ETh2, authenticated data structures, and gas costs

Hi, I’m Ian, applied cryptography researcher and soon to be professor at the University of Maryland. I’ve been working on applied cryptography and cryptocurrency for a while (Zcash was my Ph.D. thesis), but am rather new to Ethereum and its low level details.

Ethereum writes data for one contract instance to many random locations in the Merkle Patricia Trie. By my understanding, this was intended to limit the damage an attacker can do by reducing everything to the average case. However as result, any update to the contract’s data 1) causes many random writes to disk and far worse 2) forces a number of different hash chains to be recomputed for the Trie. The second one of these is a major cost. Optimistic and zk-roll up work around this by, in CS terms, batching writes to one location and letting people dispute it.

In general, when designing high performance systems, one of the major things is to limit random IO operations as this causes performance issues. This is common research problem in systems. Here of course there is also a security dimension in terms of resource exhaustion. The fact that, in blockchains, this is done in authenticated data structures makes the issue far worse as it costs computational resources to recompute the authentication (regardless of the on disk/in memory representation).

What are the plans to address this in Eth2? Is the plan to still write data to random locations even within one contract? It seems there are a number of ways to limit the damage an attacker can do that do not come with the IO and hash computation costs of doing random writes.

1 Like

Eth 2 is planning to using a modular “execution environment” (EE) framework. See link below for an overview. Each EE is basically the specification of a VM, written in WASM. As such, each EE defines its own accumulator—and thus data—format. Your concerns are valid, but should be addressed to EE designers rather than Eth 2 designers.

Moreover, execution in Eth 2 is stateless by design, as being stateful would result in no scalability gains. This externalizes the costs of doing these database accesses to state providers on the relay network.

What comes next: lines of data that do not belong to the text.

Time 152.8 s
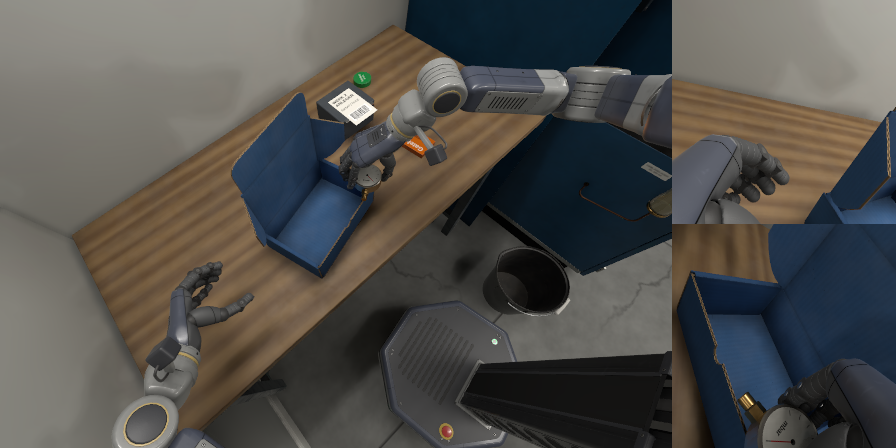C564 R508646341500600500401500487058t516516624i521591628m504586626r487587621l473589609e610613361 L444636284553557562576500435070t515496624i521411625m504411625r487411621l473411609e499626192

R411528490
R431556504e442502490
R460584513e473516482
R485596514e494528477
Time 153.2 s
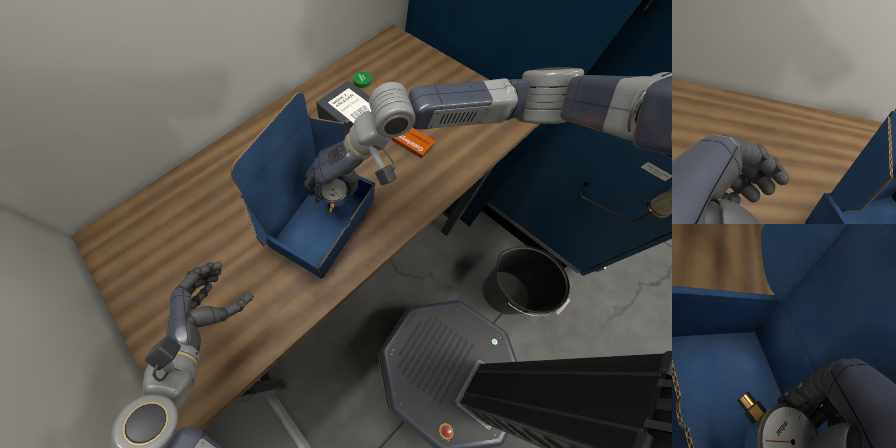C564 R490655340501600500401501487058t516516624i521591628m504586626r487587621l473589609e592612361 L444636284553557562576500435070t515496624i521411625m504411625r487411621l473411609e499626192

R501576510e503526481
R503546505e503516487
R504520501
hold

So those are both good, in that they appear to shift the cost off of the main chain and avoid forcing a particular choice of solution. This is great, in that it gives everyone the freedom to do it right. But doesn’t seem to provide an answer to the locality problem itself. Someone is still going to have to deal with it. Whats the current thinking on solutions to the issue?
@phil mentioned a move towards a simple binary Merkle tree. This lowers the cost of poor locality, but doesn’t address root issue. Are there other approaches being considered?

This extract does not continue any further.